Dokumente aus den Dunkelkammern religiöser Wahnideen ——

Nächtliche Heilungsrituale am Sodenmattsee
beobachtet und bekannt von einem Liebhaber des Voll-Faustischen

   Geheimnisvoll, grausig und sinister lag der Sodenmattsee im Spätherbstnebel. Als einer der letzten hatte ich das Lokal der Bezirkssportanlage Huchting verlassen. Mit bemerkenswerter Bettschwere ausgestattet und nunmehr auf dem Heimwege befindlich, hatte ich bis zu diesem Augenblick geglaubt, mich Richtung Huchtinger Heerstraße zu bewegen. Als wie weit gefehlt erwies sich nun dies !
   Enten schnatterten gelinde im wirren Unterholz; allerlei Nagegetier rumorte am Ufersaum. Ein kühler Wind blies. Doch das war nicht alles, was in dieser trüben, schattendurchwebten Nacht am Sodenmattsee vor sich ging. Da waren Stimmen. Eine Art von Chorsprechen. So etwas wie eine Litanei. oder die Begleitung zu einem bedeutungsschweren, gemessenen und archaischen Schreittanz. Bald konnte ich die Worte verstehen; der Wind trug sie zerflattert, doch deutlich zu mir herüber :

Rundherum und hin und her,
ho jo ho, das ist nicht schwer.
An diesem alten Ort der Kraft
ermessen wir, was in uns schafft.
Was wirkt und strebt und heilig schwingt,
was neues Leben, Wahrheit bringt.
Rundherum und hin und her,
ho jo ho, das ist nicht schwer.
Hilla lilla !

    Plötzlich sah ich klar.
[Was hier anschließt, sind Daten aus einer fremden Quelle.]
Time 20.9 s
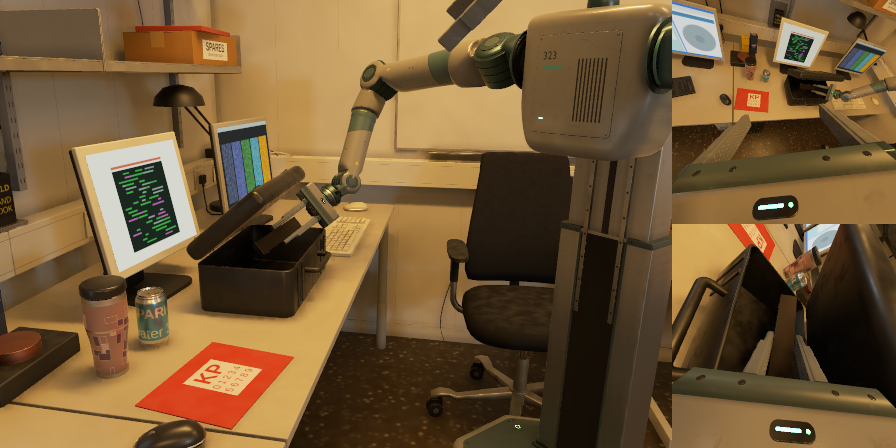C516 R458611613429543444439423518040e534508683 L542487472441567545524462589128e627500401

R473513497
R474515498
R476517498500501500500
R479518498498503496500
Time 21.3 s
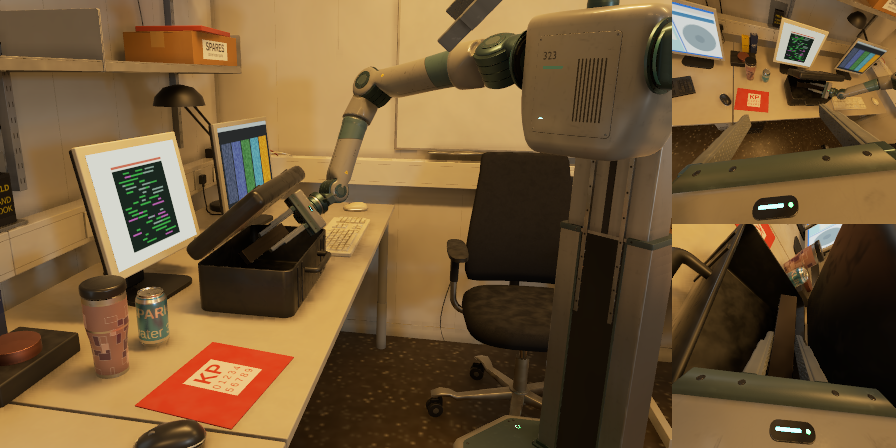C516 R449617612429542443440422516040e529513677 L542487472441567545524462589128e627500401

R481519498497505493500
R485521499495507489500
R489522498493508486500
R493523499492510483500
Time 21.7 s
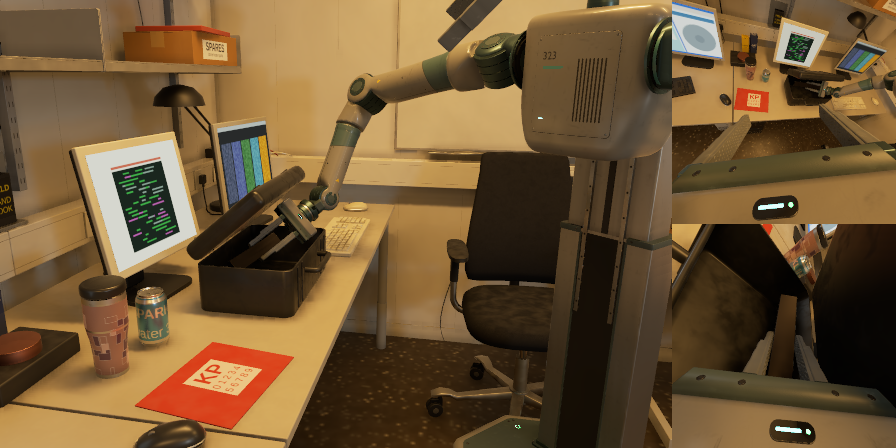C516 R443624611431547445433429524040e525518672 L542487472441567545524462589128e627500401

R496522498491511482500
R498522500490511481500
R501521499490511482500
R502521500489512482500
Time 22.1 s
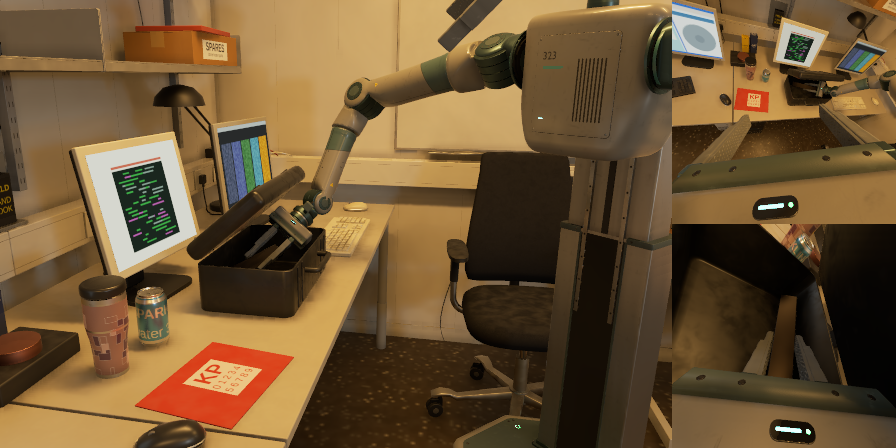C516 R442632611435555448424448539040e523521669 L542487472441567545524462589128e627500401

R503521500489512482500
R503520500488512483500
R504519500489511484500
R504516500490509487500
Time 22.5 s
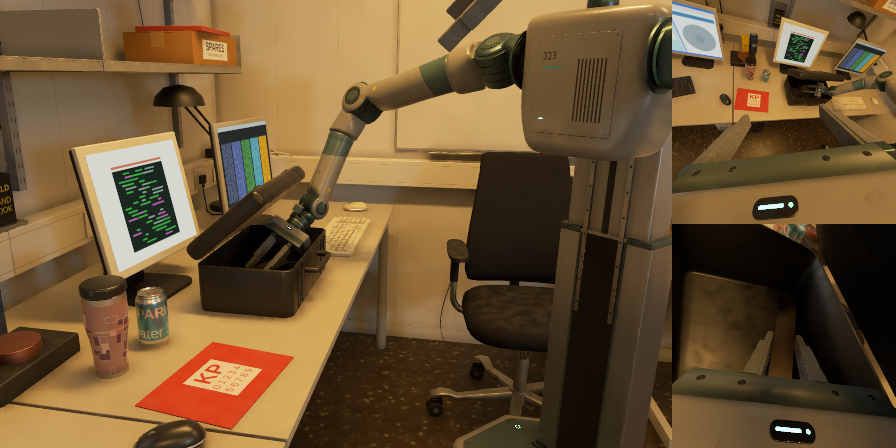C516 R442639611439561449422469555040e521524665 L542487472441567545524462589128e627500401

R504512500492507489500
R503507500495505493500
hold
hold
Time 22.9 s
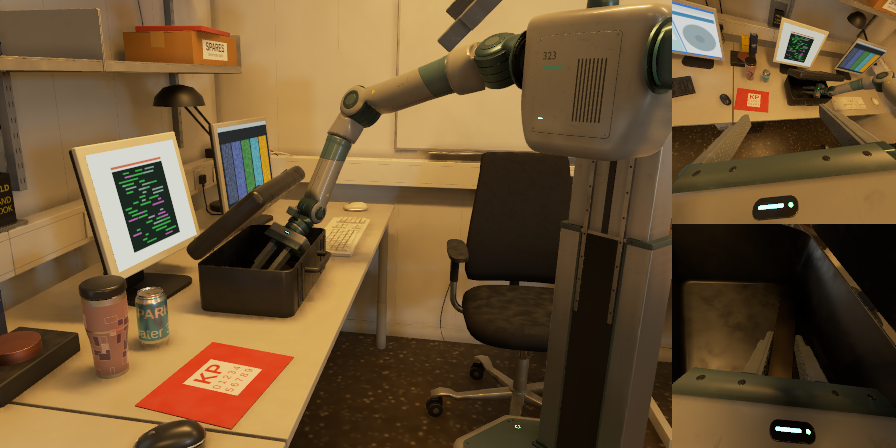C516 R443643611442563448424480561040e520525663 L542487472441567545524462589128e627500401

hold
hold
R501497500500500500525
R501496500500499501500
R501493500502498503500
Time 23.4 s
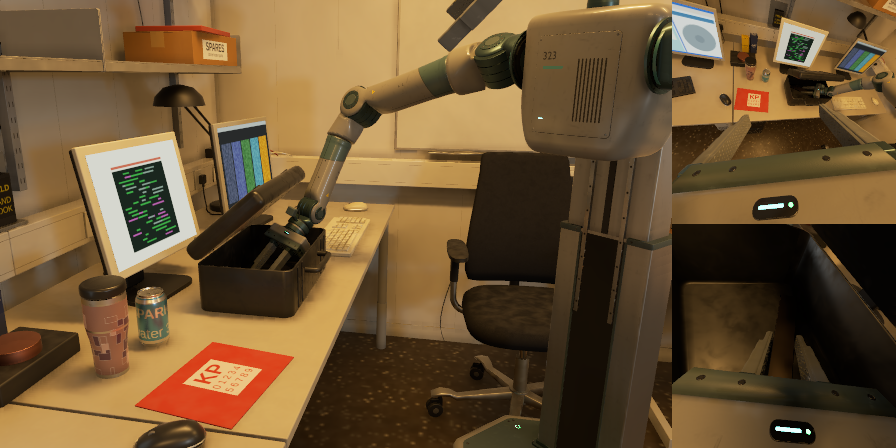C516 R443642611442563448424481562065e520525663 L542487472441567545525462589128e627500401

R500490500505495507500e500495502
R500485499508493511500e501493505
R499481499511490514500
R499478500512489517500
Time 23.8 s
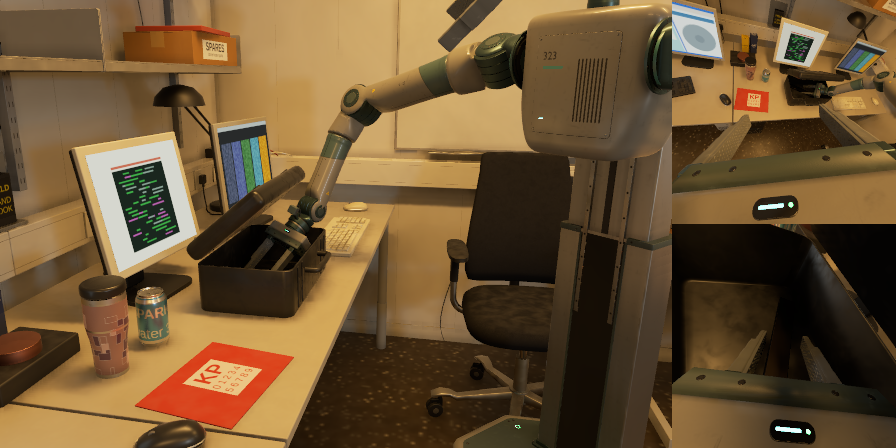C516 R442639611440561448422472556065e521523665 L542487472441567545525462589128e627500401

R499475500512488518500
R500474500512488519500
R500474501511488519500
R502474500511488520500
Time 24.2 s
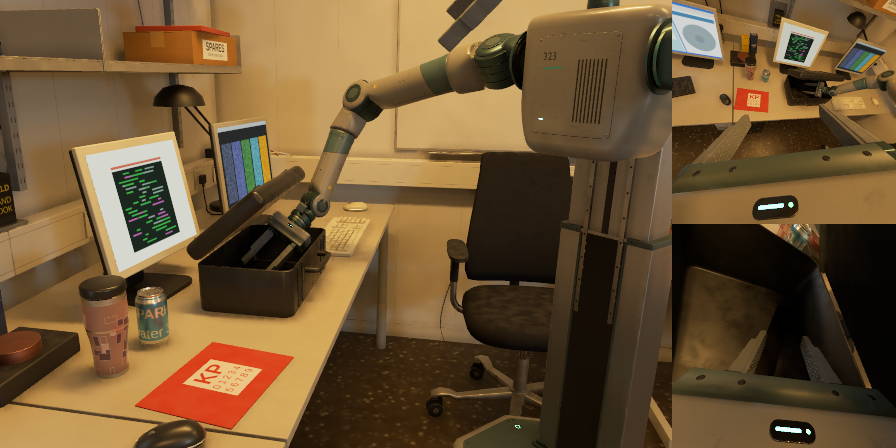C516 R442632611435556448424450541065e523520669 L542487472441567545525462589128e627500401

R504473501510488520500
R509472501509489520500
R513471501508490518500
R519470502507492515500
Dies mußte ein Ritual sein, eine heidnische Zelebration der neuen Stedinger, dieses berühmten Ordens von Schülern des Schulzentrums Delfter Straße, Grollander Kleingärtnern und rechtsgerichteten Lehrern aus Delmenhorst ! Ein Heilungsritual jener legendenumwitterten Bruderschaft, die sich im Kleinanzeigenteil des Huchtinger Markt chiffrierte Botschaften betreffs neuer Zusammenkünfte zuspielte ! An diesem Punkte meiner Betrachtung fiel ich leider in den See. Das Mißgeschick blieb nicht unbemerkt. Rasch fand ich mich umringt von den pittoresk in historische Bauerntrachten gewandeten Bundesgenossen. Was dann mit mir geschah, mag ich Uneingeweihten nicht gern berichten. Es hatte aber, soviel sei doch gesagt, mit sehr viel Bier zu tun, mit Salbungen kraft Entenscheiße, wilden Drohungen gegen den Papst und den Bischof Gerhard von Bremen sowie der Prophezeiung des kommenden freien Friesenreiches zwischen Grolland und Ganderkesee. Ja, ich wurde von den Neuen Stedingern aufgenommen.
   Alles weitere steht im Huchtinger Markt.